Uranus and Neptune
Uranus and Neptune are the two exoplanets of the solar system. At the end of the 80s of the 20th century, Voyager 2 sent pictures of Uranus (1986) and Neptune (1989) to Earth after a long journey. The photos show that the two planets have distinctly different colors, with Neptune appearing blue and Uranus pale cyan. In most modern images of Uranus and Neptune, they are rendered in such colors.
A new study published in the Monthly Bulletin of the Royal Astronomical Society shows that the two icy giants actually have a very similar blue-green color, except that Neptune appears slightly bluer.
Images of Uranus and Neptune released shortly after Voyager 2's flyby of Uranus and Neptune in 1986 and 1989, compared with images reprocessed in the new study, identified more realistic color differences between the two planets. (Photo: Patrick Irwin, University of Oxford.)
This difference in color can be attributed to the different opacities of the haze layer and methane of the two planets. Neptune's haze layer is thinner, so it allows more sunlight to reach deep into the atmosphere. At such depths, sunlight can be absorbed by methane, which absorbs red light, making Neptune appear a little bluer.
Reconstruct the color
Could it be that the colors of Uranus and Neptune changed in the late 80s and early 21st centuries, or do we need to think more carefully about how to translate our observations of planets into the "true" colors that ordinary human observers can observe?
Color images of the planets are highly processed. The three colors, red, green, and blue, are usually recorded separately by spacecraft, and then they are transmitted back to Earth in the form of black and white images, which are then combined into color images. However, such an image may differ from the true colors that the human eye can see.
Even light that is outside the visible wavelength range, such as ultraviolet light, turns red, green, or blue when displayed. There are several steps involved in this process, and depending on the choices made, planetary images can take on a wide variety of appearances.
In fact, astronomers have long known that most modern images of these two planets do not accurately reflect their true colors. Because when Voyager 2 took images of these two planets in the late 80s of the 20th century, it used this different color to record the images.
To determine the truest colors of Uranus and Neptune to date, the researchers combined observations from the Hubble Space Telescope with the latest observations from the Very Large Telescope in Chile. In the images recorded by these two telescopes, each individual pixel is a complete, continuous spectrum that covers all the colors that the human eye can see, which makes them more accurate in terms of color.
The researchers used this data to reprocess the synthetic color images recorded by Voyager 2. When comparing the reprocessed Voyager 2 images with some of the earlier images, it is clear that the early images of Uranus largely matched what we now think of as Uranus, but that the early images of Neptune were much darker than they really were.
Uranus that changes color
Comparing the true color of Uranus taken in 1986 with recent observations, it is clear that Uranus in 1986 is actually slightly greener than Uranus in the early 21st century. The researchers sought to find out why this was the case, so they looked at data from the Lowell Observatory in Arizona from 1950 to 2016 that included the overall brightness of Uranus and Neptune at two wavelengths, green and blue, almost every year.
The color change of Uranus observed by the Hubble Space Telescope. (Photo/CC BY-SA)

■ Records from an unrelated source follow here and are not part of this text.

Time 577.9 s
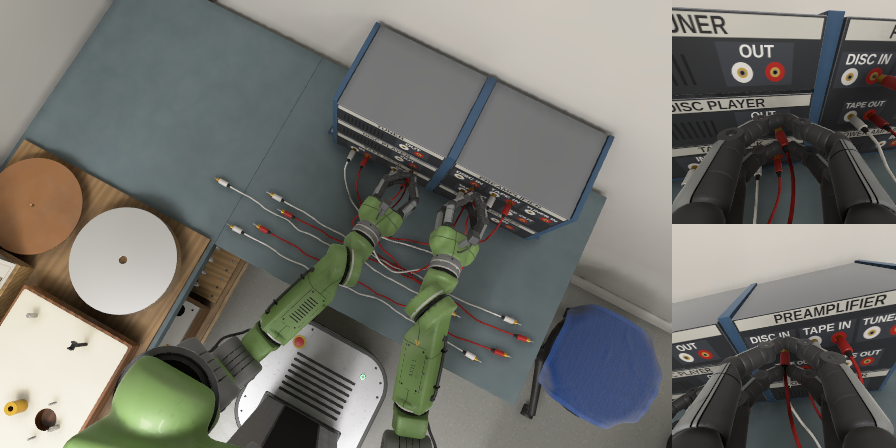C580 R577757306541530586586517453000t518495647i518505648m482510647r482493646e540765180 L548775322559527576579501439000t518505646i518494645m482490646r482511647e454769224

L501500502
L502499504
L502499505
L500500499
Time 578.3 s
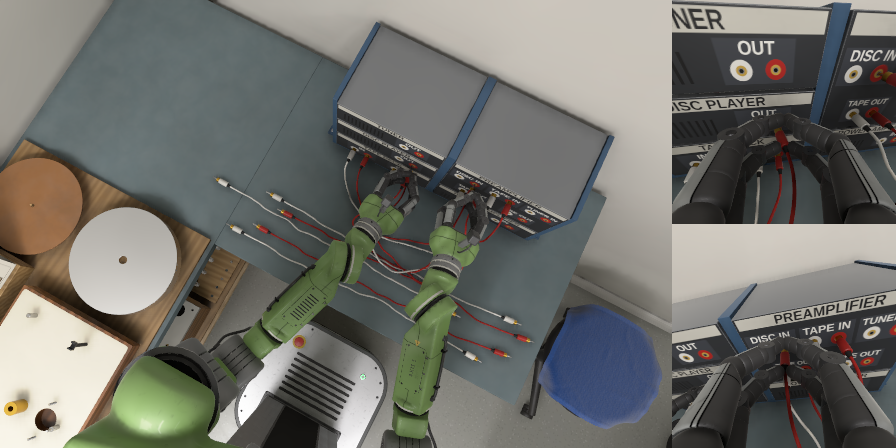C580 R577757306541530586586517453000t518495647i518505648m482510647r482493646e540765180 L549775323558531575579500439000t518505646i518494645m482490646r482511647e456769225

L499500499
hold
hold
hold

They found that Uranus does change color, and that it is greener at the solstice than at the equinox. This color change is partly due to Uranus' 84-year orbital cycle, when its spin direction was almost sideways. This means that at the solstice of this planet, its north or south pole points almost directly to the Sun and Earth. Thus, the extreme yellow latitude dominates the total reflectance.
To do this, the researchers developed a model that compares the spectra of Uranus' polar regions with those of the equatorial regions. They found that the polar regions reflected more strongly at the wavelengths of the green and red parts than the blue wavelengths, in part because the methane content near the polar regions was half that of the equator.
However, this does not fully explain the change in color. To match the Lowell Observatory data, the researchers believe that an additional layer of haze would need to be added during the summer months as a correction. The revised model can largely reproduce Lowell's observations, explaining how Uranus's overall color changes during its orbit around the Sun.
Remember the truth
In fact, regarding the difference in Uranus and Neptune's colors, the Voyager 2 imaging team annotated the caption when the image was released. However, since the purpose of these images is to represent the achievements of astronomical missions, it would be "sensible" to highlight these discoveries with enhanced images, rather than showing them in "real" colors where some of the planet's features have been diluted.
However, as time went on, this episode in the process was gradually forgotten. Now, most people accept that Neptune is much bluer than Uranus, and that's not true.